Any symptoms s/o systematic illness- fever, myalgia, weight
loss, arthralgias, arthritis, or bone pain.
What are the clinical features of urticaria?
Urticaria are transient, erythematous, pruritic raised
wheals that may become tense and painful.
Multiple lesions may coalesce and form polymorphous, serpiginous,
or annular lesions.
Individual lesions usually last 20 min to 3 hour and rarely
more than 24 hr. The lesions often disappear, only to reappear at another site.
Angioedema involves the deeper subcutaneous tissues in
locations such as the eyelids, lips, tongue, genitals, dorsum of the hands or
feet, or wall of the gastrointestinal (GI) tract.
Patients
with delayed urticaria 3-6 hr after a meal consisting of mammalian meat should
be evaluated for IgE to galactose-α-1,3-galactose (“alpha-gal”), a carbohydrate
allergen.
Skin and aeroallergen testing are not usually necessary.
Autoimmune are rare causes of chronic urticaria and investigations
are done only in cases of high suspicion.
What basic tests can be done if we suspect other causes of urticaria?
CBC, ESR, urine RME, LFT and thyroid antibody testing.
In cases of eosinophilia, stool testing can be done for
parasites.
Some specific diagnostic testing in cases of urticaria
How do we diagnose urticaria caused by mastocytosis?
Clinical effects of mast cell activation are common,
including pruritus, flushing, urtication, abdominal pain, nausea, and vomiting.

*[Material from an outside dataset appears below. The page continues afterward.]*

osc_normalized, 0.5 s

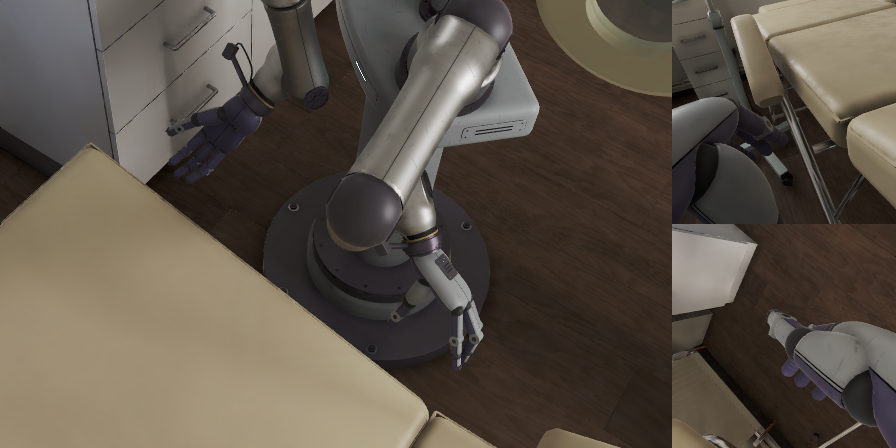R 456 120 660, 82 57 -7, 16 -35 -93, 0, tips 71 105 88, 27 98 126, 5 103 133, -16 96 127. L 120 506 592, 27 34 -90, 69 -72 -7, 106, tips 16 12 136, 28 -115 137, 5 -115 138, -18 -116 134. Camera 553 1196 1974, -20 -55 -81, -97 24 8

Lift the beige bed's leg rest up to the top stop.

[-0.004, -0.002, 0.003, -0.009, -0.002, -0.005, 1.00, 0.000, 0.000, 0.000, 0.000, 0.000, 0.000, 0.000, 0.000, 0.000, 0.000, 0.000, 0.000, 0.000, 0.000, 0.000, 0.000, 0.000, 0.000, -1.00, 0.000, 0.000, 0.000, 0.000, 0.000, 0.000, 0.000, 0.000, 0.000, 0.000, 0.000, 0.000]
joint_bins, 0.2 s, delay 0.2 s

The diagnosis is confirmed by a bone marrow biopsy showing increased
numbers of spindle-shaped mast cells that express CD2 and CD25.
What is urticaria pigmentosa?
Urticaria pigmentosa is the most common skin manifestation
of mastocytosis. It may occur as an isolated skin finding. It appears as small,
yellow-tan to reddish brown macules or raised papules that urticate on
scratching (Darier sign). This sign can be masked by antihistamines
The diagnosis is confirmed by a skin biopsy that shows
increased numbers of dermal mast cells.
What is Muckle-Wells syndrome?
It is a rare Autosomal dominant disorder characterized by
recurrent urticaria like lesions with arthritis. It appears in adolescence with
progressive nerve deafness, fever and elevated ESR.

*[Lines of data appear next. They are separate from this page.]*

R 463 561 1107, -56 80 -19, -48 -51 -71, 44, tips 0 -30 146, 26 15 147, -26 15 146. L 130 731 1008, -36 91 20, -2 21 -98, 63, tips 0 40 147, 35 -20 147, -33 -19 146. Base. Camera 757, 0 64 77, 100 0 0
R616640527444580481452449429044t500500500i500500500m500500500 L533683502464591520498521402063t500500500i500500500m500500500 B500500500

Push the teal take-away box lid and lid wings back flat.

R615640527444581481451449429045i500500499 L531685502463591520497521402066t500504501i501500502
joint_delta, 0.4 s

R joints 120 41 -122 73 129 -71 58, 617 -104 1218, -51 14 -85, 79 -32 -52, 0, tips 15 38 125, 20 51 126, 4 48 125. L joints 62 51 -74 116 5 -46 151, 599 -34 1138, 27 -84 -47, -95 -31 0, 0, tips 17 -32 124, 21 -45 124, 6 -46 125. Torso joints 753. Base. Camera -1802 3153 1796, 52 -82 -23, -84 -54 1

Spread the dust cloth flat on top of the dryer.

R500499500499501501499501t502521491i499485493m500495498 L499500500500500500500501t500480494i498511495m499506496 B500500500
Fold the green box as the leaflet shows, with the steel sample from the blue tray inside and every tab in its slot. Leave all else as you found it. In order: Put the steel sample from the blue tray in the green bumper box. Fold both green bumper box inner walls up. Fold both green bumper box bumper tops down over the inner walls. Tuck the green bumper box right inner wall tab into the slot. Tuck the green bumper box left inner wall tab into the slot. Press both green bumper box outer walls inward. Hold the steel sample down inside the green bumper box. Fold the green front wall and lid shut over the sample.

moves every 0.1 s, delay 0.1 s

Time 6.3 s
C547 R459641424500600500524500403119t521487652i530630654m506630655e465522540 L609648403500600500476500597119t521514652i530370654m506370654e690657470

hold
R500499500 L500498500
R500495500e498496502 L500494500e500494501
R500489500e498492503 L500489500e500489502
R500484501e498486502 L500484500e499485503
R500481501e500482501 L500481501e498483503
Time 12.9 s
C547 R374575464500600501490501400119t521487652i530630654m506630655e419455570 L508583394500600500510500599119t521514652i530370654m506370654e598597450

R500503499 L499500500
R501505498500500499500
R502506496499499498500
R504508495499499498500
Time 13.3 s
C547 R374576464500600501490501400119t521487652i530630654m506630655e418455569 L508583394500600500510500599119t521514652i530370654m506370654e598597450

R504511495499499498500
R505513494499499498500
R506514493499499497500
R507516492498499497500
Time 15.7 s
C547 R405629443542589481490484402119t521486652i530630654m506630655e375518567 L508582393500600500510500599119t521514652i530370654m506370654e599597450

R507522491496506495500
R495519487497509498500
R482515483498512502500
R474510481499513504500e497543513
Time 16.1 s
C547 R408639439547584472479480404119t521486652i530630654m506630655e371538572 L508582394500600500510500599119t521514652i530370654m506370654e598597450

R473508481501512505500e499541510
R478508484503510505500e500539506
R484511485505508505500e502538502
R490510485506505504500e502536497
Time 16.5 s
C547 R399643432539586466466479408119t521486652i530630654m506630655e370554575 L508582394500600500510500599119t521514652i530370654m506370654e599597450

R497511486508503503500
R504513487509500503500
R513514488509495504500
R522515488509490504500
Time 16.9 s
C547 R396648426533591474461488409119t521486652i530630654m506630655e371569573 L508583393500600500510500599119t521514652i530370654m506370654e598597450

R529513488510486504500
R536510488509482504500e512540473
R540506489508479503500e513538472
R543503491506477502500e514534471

Familial cold autoinflammatory syndrome is characterized by
a cold-induced rash that has urticarial features but is rarely pruritic. Cold
exposure leads to additional symptoms such as conjunctivitis, sweating,
headache, and nausea. Patient longevity is usually normal.

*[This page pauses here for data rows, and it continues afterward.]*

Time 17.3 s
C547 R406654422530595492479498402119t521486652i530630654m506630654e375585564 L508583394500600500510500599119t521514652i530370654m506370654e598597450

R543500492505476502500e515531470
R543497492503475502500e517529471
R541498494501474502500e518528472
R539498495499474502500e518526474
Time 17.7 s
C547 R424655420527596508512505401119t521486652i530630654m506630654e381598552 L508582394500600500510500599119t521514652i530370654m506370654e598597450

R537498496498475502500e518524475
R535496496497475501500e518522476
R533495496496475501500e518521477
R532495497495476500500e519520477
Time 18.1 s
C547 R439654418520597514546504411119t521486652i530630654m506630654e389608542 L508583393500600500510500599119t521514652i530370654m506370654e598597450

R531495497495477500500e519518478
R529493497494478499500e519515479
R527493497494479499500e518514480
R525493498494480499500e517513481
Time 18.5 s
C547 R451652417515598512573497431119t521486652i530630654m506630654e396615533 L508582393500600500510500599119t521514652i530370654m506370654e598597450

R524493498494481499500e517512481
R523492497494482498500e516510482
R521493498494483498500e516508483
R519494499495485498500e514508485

What are the differential diagnosis?
Viral exanthem – non-pruritic
Auriculotemporal syndrome—non-pruritic
Sweet syndrome – painful rather than pruritic and long-lasting
plaques. Fever, arthralgia may be present.
Atopic dermatitis—ill-defined border with scaling and
persists for prolonged duration
Contact dermatitis -- present in area of contact, vesicle
may be present
Drug eruptions
How do we treat urticaria?
Acute urticaria in most cases resolve spontaneouslyChronic urticaria require treatments.
What are the commonly used pharmacological agents?
Histamine antagonist and steroids
Which antihistamines (H1 blockers) are prescribed?
Second generation antihistamines are usually preferred as they
are-
Non-sedating
Lack anticholinergic effects
Less drug interactions
Less frequent dosing
No data demonstrate that any specific agent is more
effective than another for the treatment of acute urticaria, although a few
studies in patients with chronic urticaria suggest that cetirizine levocetirizine
may be modestly more effective than other agents.
What is the role of H2 blocker antihistamines?
Some of the physicians prescribe combination of H1 and H2
blockers in cases of urticaria.
The 3-drug combination of H1 and H2 antihistamine with a
leukotriene receptor antagonist (montelukast) is helpful for many patients.
What is the role of steroids?
If hives persist after maximal H1 - and/or H2 -receptor
blockade has been achieved, a brief course of oral corticosteroids may be
considered, but long-term steroid use is best avoided.
OMALIZUMAB HAS BEEN APPROVED FOR REFRACTORY CHRONIC URTICARIA TREATMENT IN CHILDREN ABOVE 12 YEARS AND ADULT
How do we treat cold urticaria?
Cyproheptadine in divided doses is the drug of choice for
cold-induced urticaria.
How do we treat dermatographism?
Treatment of dermatographism consists of local skin care and
antihistamines; for severe symptoms, high doses may be needed.